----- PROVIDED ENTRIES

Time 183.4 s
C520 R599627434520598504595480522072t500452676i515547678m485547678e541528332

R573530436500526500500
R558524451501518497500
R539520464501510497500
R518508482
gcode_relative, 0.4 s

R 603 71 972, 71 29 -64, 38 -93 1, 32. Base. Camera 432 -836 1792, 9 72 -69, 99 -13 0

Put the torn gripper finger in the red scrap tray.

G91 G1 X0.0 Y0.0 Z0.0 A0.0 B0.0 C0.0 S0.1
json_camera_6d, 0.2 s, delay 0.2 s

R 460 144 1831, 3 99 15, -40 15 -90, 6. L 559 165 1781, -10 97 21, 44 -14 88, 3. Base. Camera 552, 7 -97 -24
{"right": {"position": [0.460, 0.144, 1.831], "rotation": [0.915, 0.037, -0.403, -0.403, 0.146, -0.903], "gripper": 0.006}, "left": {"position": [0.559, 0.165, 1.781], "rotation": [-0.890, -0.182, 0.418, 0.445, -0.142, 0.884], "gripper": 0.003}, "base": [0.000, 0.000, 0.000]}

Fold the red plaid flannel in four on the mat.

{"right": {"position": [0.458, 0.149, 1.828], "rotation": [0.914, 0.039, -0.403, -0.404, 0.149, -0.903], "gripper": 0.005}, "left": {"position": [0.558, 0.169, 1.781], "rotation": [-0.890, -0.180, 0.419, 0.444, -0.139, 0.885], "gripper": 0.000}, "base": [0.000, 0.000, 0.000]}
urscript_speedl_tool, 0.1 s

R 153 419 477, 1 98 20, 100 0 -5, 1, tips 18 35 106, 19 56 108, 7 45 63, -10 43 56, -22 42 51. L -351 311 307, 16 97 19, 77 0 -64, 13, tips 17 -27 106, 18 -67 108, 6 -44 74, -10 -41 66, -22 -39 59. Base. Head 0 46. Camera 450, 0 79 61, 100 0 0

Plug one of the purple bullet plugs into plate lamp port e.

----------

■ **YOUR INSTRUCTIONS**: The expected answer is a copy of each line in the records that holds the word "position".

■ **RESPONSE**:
{"right": {"position": [0.460, 0.144, 1.831], "rotation": [0.915, 0.037, -0.403, -0.403, 0.146, -0.903], "gripper": 0.006}, "left": {"position": [0.559, 0.165, 1.781], "rotation": [-0.890, -0.182, 0.418, 0.445, -0.142, 0.884], "gripper": 0.003}, "base": [0.000, 0.000, 0.000]}
{"right": {"position": [0.458, 0.149, 1.828], "rotation": [0.914, 0.039, -0.403, -0.404, 0.149, -0.903], "gripper": 0.005}, "left": {"position": [0.558, 0.169, 1.781], "rotation": [-0.890, -0.180, 0.419, 0.444, -0.139, 0.885], "gripper": 0.000}, "base": [0.000, 0.000, 0.000]}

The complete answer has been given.